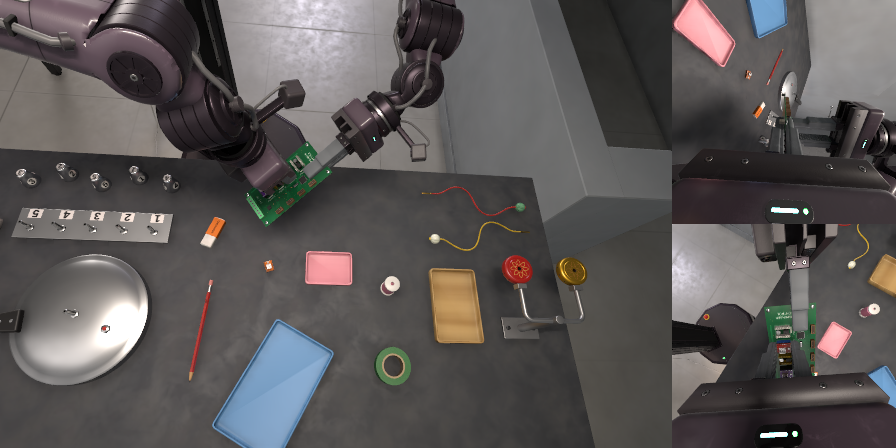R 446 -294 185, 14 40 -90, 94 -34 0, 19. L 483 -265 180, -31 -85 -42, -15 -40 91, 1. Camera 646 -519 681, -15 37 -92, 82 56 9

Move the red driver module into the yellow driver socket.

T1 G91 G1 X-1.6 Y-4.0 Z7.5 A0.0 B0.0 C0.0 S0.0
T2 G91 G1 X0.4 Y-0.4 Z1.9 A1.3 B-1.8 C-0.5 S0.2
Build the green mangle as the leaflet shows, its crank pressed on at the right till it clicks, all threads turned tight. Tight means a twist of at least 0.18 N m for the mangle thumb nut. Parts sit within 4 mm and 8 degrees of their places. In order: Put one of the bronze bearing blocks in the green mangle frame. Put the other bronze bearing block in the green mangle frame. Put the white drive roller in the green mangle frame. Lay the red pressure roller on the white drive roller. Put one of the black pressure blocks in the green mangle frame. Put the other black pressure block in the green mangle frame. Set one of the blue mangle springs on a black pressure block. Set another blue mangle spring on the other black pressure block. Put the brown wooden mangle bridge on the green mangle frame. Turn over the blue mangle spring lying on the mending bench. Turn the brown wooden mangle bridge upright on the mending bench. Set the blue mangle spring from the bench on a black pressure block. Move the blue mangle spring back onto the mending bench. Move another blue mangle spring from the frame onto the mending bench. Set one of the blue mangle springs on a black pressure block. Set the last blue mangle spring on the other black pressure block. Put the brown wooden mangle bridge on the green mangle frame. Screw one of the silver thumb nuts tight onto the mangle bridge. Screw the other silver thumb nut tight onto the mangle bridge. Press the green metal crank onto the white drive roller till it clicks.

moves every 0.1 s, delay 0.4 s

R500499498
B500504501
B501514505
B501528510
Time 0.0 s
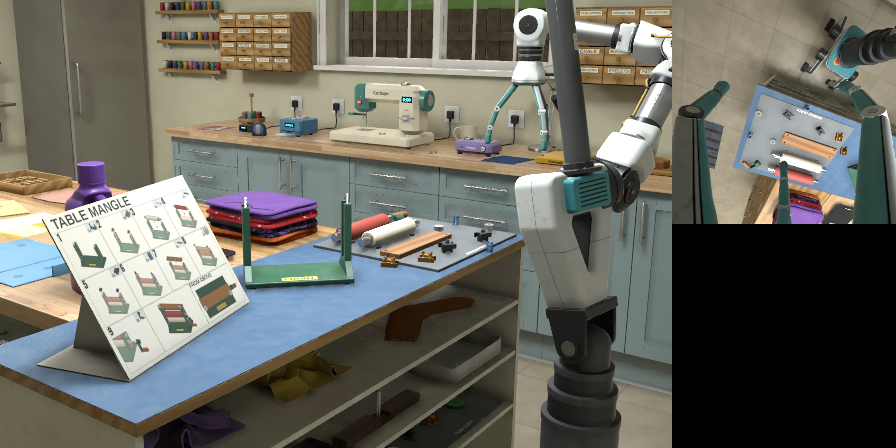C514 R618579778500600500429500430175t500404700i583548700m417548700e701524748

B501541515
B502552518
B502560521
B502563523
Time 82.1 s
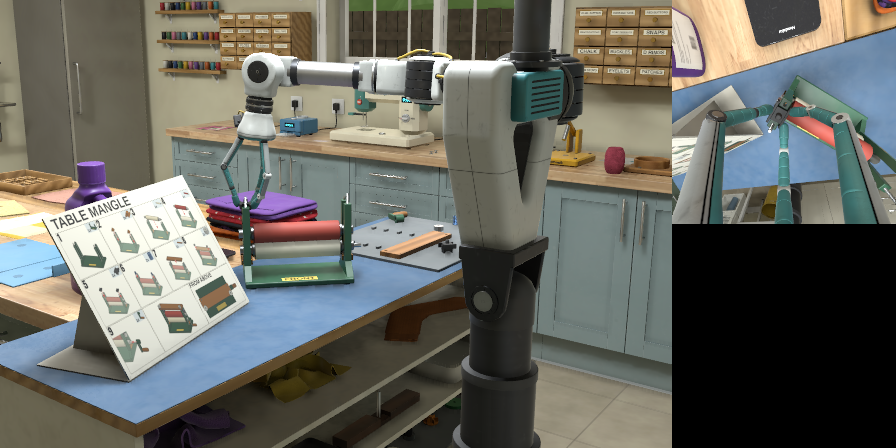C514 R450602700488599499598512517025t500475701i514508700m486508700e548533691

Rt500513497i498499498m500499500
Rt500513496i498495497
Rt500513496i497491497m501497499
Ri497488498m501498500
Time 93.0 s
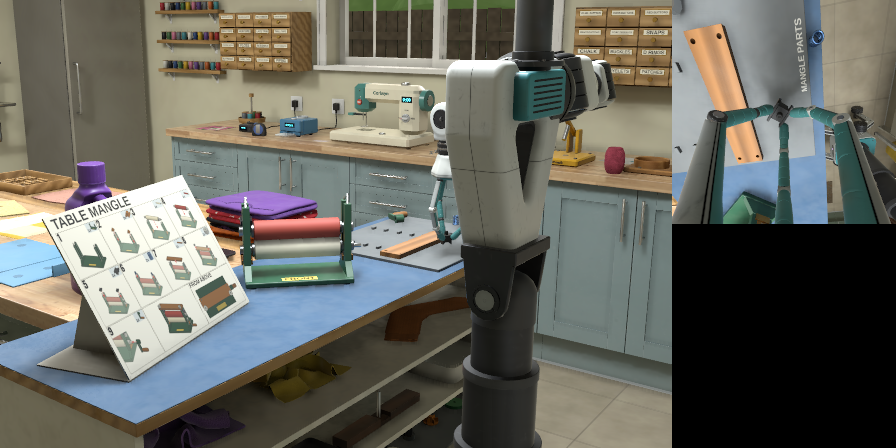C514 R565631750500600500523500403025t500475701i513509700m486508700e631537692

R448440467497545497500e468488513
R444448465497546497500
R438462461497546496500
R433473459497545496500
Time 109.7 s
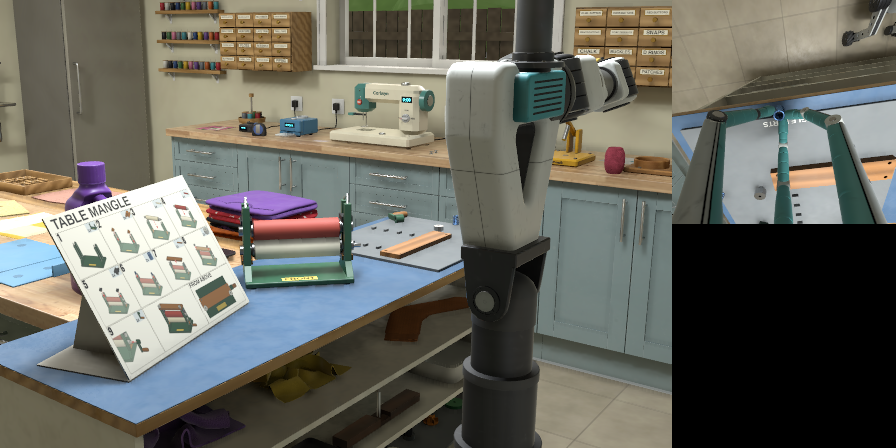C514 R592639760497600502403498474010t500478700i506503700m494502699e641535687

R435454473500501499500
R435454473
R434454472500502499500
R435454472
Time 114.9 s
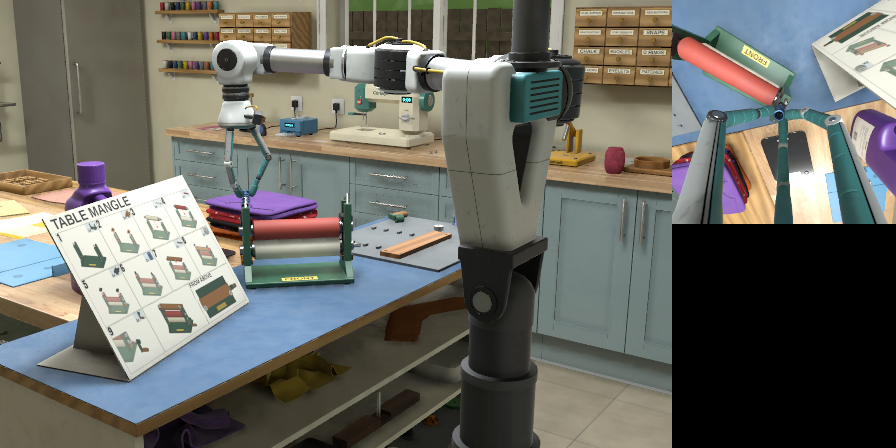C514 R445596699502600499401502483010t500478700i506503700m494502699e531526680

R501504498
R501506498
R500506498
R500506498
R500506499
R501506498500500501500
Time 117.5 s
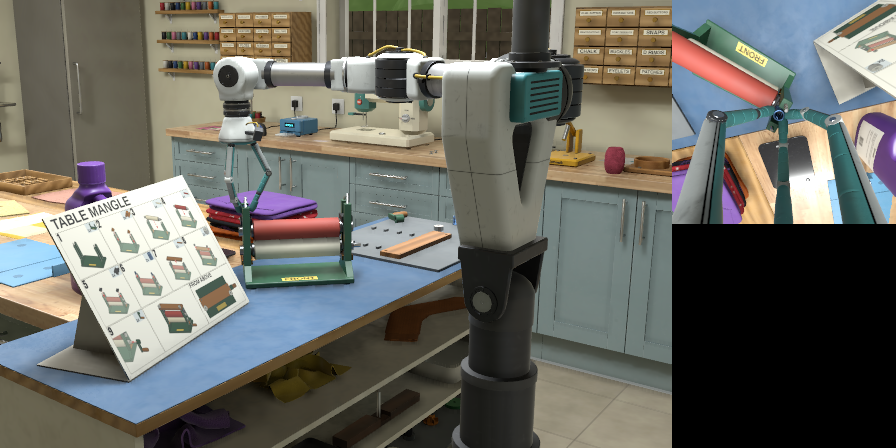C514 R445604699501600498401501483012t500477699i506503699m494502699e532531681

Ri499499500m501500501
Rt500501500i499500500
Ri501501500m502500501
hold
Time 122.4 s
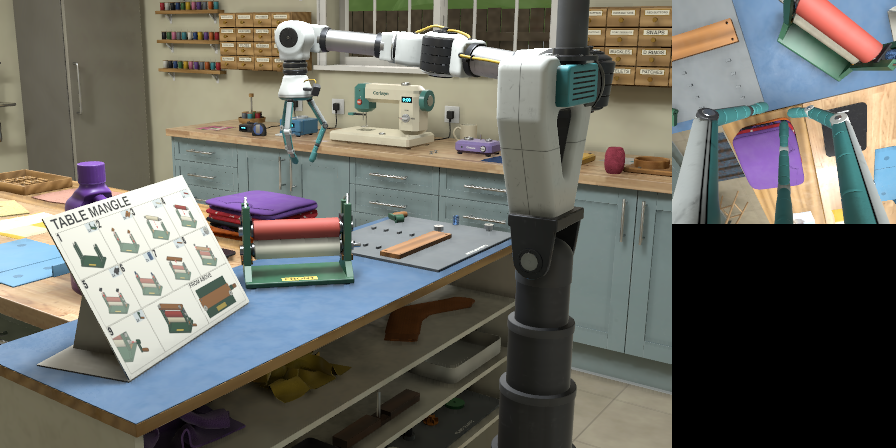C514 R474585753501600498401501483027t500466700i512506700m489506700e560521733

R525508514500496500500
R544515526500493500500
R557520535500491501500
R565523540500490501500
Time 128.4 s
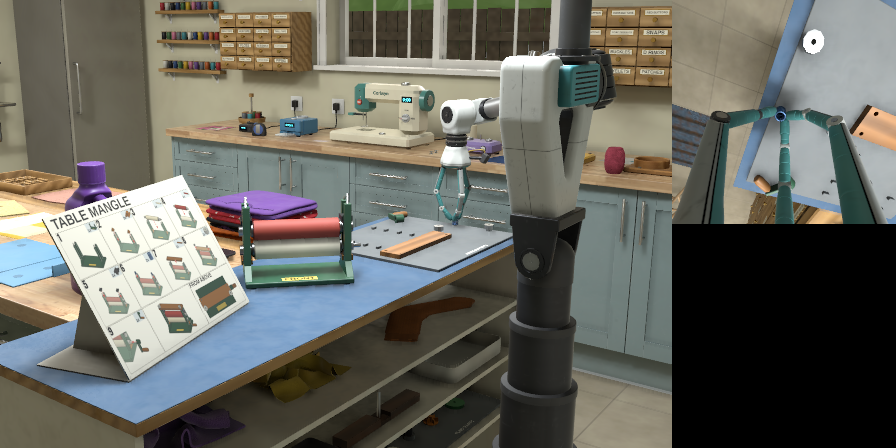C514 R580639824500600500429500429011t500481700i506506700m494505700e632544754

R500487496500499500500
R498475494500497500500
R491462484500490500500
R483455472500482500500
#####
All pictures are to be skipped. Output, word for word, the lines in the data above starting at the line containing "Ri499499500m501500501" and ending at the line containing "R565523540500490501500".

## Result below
Ri499499500m501500501
Rt500501500i499500500
Ri501501500m502500501
hold
Time 122.4 s
C514 R474585753501600498401501483027t500466700i512506700m489506700e560521733

R525508514500496500500
R544515526500493500500
R557520535500491501500
R565523540500490501500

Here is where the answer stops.